Secondly, we can speculate that the actual SLM crosstalk effect follows a more complex SLM-voltage-dependent model than the simple convolution introduced by Eq. (3). Finally, some of the parameters, such as focal spot size, will differ across the beam due to the varying wavelength and aberrations in the pulse shaper. It is also worth mentioning that we assumed in our simulation an idealized case, where the pulse waveform is the same across the beam^26,27.

Conclusion

In conclusion, we presented a combination of FROG and XFROG techniques applied to characterize complex random pulses. The pulses were generated from a NOPA and processed by a 4f-pulse shaper via an SLM-adjusted spectral phase. We used a set of random phases, ranging from relatively simple waveform to highly structured pulses.

We demonstrated that the FROG technique itself is sufficient to characterize a complex pulse. Yet, the combined FROG–XFROG is the more reliable and reaches highly consistent waveforms independently of the used retrieval algorithm. Nevertheless, even this combination introduces uncertainty, locally reaching 10–20% of the pulse peak value.

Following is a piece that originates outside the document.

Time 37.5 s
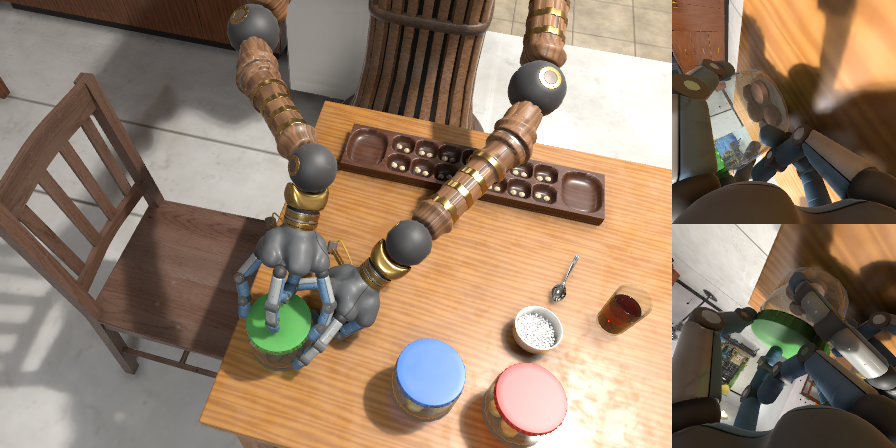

Subsequently, we compared the retrieved pulses with a simplified model describing the behavior of an SLM-equipped 4f pulse shaper. While the simplest waveforms could be reproduced with a reasonable precision even by a simple idealized model, this model failed to provide a high fidelity for the complex phase spectral profiles. Therefore, we included in our model also the effect of SLM pixelation, SLM pixel crosstalk, finite focal spot of the beam, and interference fringes induced by SLM. Each of the steps improved the overall agreement between the simulated and retrieved pulses.

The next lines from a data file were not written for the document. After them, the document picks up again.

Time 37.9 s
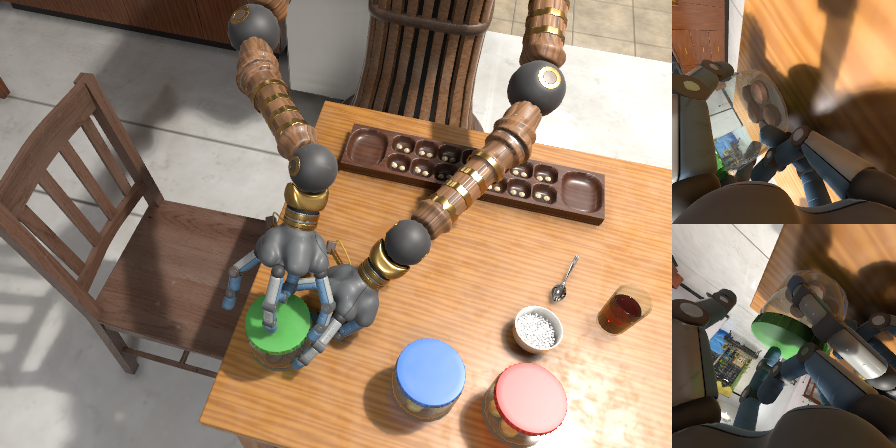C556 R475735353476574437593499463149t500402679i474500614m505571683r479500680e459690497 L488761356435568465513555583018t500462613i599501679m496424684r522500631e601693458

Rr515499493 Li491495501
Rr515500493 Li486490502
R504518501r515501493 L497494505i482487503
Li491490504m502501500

As a result, we attained a very good agreement of the simulated and retrieved waveforms, where the difference between the pulse shapes consisted only in the relative weight of various peaks. Nevertheless, we can clearly spot—analogously to previous publications on pulse shaping^13,14—that certain features in spectra differed by more than 30% of the peak values. Such discrepancy cannot be simply assigned to the uncertainty of the pulse retrieval. By fitting many parameters of the model, we checked that the discrepancy between the simulated and retrieved pulses cannot originate from imprecise calibration steps. This suggests that the origin of the discrepancy is the approximations used in our model. The nature of these will be addressed in our future research. Nevertheless, we can speculate that the model uses an oversimplified description of the SLM behavior, assumes a constant focal spot for all wavelengths, or we need to take into account the space–time coupling induced by the finite focal spot.

Currently, the presented model, which takes into account the finite SHG bandwidth, SLM pixelation, SLM pixel crosstalk, finite focal spot, and SLM-induced interference fringes, provides the precision, where the difference between the simulated and retrieved pulse can reach the standard deviation of 3–9% of the pulse intensity peak.